A dancer since she was 8 years old, Amy Bramlett knew she wanted to pursue dance when she graduated high school, but she wasn’t quite so sure about finding the money to do so, especially since her heart was set on studying at Texas Christian University (TCU), a private university. Being one of four kids, Amy knew that her parents footing the bill was out of the question. She would have to realize her goals on her own.
In 2007, as a graduating senior at Hot Springs High School, Amy signed up to compete in Thea Foundation’s performing arts scholarship competition, where she won $2,000 for placing 7th in the competition. The scholarship wasn’t enough to pay her way in full, but it would certainly help pay for her freshman year, and with new confidence from winning a Thea scholarship, Amy took the chance and enrolled at TCU. “While the Thea Foundation may have been just for my freshman year, it helped me take that step to TCU, and then I continued to work hard to receive other financial help,” Amy said. “It was a push in my confidence that other people believed in my dream, so I must work and do everything I can in order to make it come true… During my freshman year, I received the Nordan Fine Arts Scholarship, which is the biggest scholarship offered at TCU to fine art majors.”
Amy earned a Bachelor’s of Fine Arts in ballet and contemporary dance and completed coursework in educational studies. Then, she traveled the world dancing. She danced with Young! Tanzsommer, touring Austria, Germany and Italy; she performed for Royal Caribbean Cruise Lines for a year and Princess Cruise Lines for two years as a featured dancer; and she’s proud of the work she’s done in her home state as a guest performing artist for Hot Springs Children's Dance Theatre Co., North Arkansas Dance Theatre and Ballet Arkansas. She's also a candidate for a Master of Arts degree in dance education from the University of North Carolina at Greensboro, choreographer for the Muses Creative Artistry Project in Hot Springs, and an Artist in Education with the Arkansas Arts Council.

Amy brought her talent back to her hometown in 2013 and became the dance director at Hot Springs High School and Hot Spring Middle School, where she teaches dance to around 150 students and undoubtedly instills in them the values and principals she learned from dancing. “Because of dance, I missed Halloween nights, football games, playing baseball and spending evenings at home. I wouldn't change it for the world,” she said. “Dance taught me dedication and confidence. It taught me that I should always be a student with an open mind, and that consistent training would lead to moments on stage and off where I knew exactly the kind of person I was and the person I want to be.
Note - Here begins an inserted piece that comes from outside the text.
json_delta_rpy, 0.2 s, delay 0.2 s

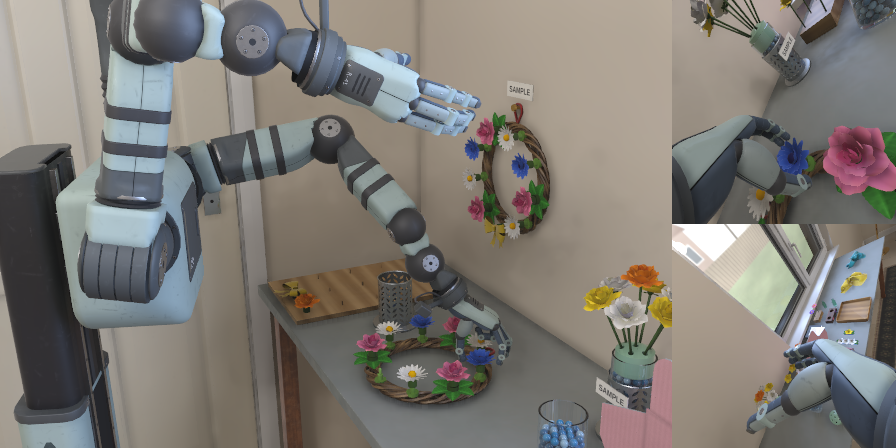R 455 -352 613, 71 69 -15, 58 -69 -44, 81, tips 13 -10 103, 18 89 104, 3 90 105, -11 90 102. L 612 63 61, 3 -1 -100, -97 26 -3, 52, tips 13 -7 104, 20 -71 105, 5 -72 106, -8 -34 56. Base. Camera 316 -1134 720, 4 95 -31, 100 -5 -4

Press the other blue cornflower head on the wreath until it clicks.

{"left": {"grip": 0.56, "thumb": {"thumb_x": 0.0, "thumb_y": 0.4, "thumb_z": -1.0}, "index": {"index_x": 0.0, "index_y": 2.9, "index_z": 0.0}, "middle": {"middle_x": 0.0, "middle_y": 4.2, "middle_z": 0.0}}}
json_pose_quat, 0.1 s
Dance gave me the confidence to be my individual self as an adolescent, a sometimes difficult thing to have as an adolescent. Dance humbled me to be a student for a lifetime of critiques and learning and gave me the opportunity to be an international performing artist. Dance is the way I breathe, express myself, communicate with others who I am and spread the art of movement to anyone that will listen or watch.”
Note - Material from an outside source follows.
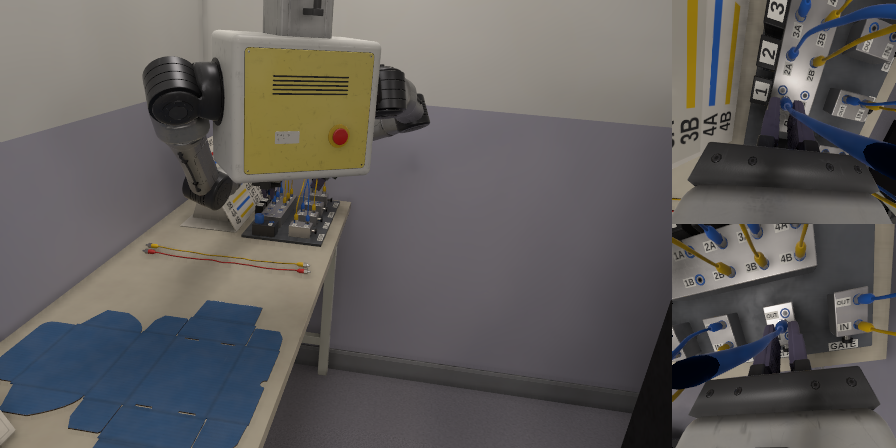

Since 2002, Thea Foundation has awarded more than $2 million to Arkansas students through its scholarship program. Each year, 30 scholarships totaling $79,500 are awarded in the categories of performing arts, visual arts, fashion design, poetry slam, film and creative writing, and that’s just the amount Thea awards; Thea partners with 27 colleges and institutions across the state of Arkansas and the nation who promise to match or exceed Thea scholarships, often by tens of thousands of dollars.